Jelenie w Nara, Japonia
Choć powrót dzikiej natury w okolice miast staje się faktem, należy z czujnością podchodzić do kolejnych doniesień. Jedno z nich dotyczyło obecności jeleni na ulicach japońskiego miasta Nara w związku z pandemią. Czy to aby na pewno kwestia koronawirusa?
Miasto Nara w Japonii słynie właśnie z tego, że w parkach wokół świątyń można spotkać wolno żyjące jelenie wschodnie. Smakołyki dla tych zwierząt można nawet zakupić na okolicznych straganach.
To, co może wydać się nietypowe to fakt, że jelenie pod nieobecność ludzi opuściły przyświątynne ogródki i zaczęły buszować po miejskich śmietnikach.
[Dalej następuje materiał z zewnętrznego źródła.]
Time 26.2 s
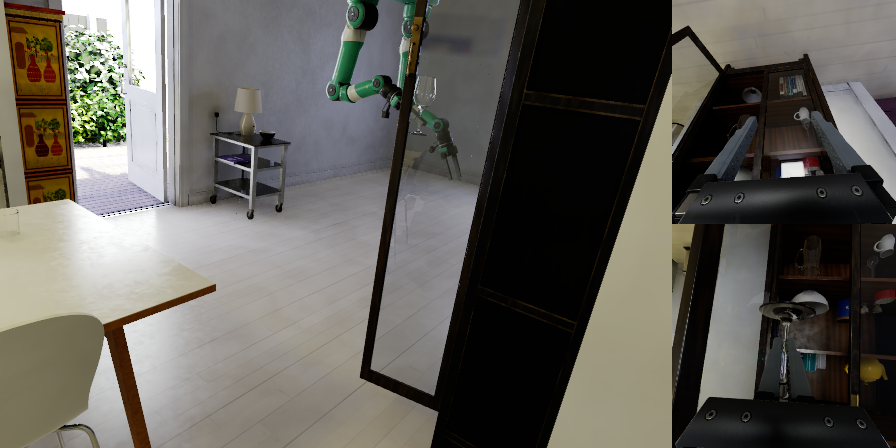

Nic w tym jednak dziwnego, skoro zniknęli ich główni karmiciele - turyści.
Deer in Nara, Japan are used to tourists feeding them.
— Joshua Potash (@JoshuaPotash) March 17, 2020
Now, coronavirus has halted tourism.
And the deer are racing through the streets looking for food. pic.twitter.com/i05k85cZxU

Kojot w San Francisco, USA
Podobne zadziwienie co jelenie hasające po chodnikach wzbudziła obecność kojota w San Francisco.
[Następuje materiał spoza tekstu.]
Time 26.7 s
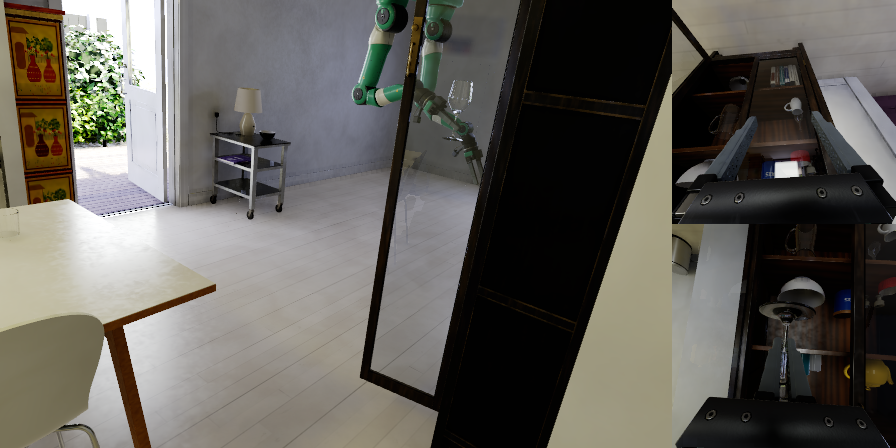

Romain Julliard, szef pionu badawczego francuskiego Muzeum Historii Naturalnej mówi: Zwierzęta nabrały odwagi i zaczynają spacerować po naszych miastach.
Julliard dodaje, że na ulicach na pewno pojawi się więcej lisów. Odważne zwierzęta są jednymi z tych, które najchętniej prowadzą miejską eksplorację.
Coyote on the streets of San Francisco during the coronavirus shelter in place order #mindblowing#wowpic.twitter.com/mz35HAe9ZM
— manishkumar (@manishkumar457) March 23, 2020

Widok dzika w Polsce nie wywołuje większego zdziwienia. Co innego jednak w krajach Europy Zachodniej, szczególnie gdy dziki pojawiają się w samym centrum Barcelony.
Oczywiście to nie pierwszy raz, gdy dziki nawiedziły stolicę Katalonii, jednak obecnie pozwalają sobie na większą niż dotychczas śmiałość.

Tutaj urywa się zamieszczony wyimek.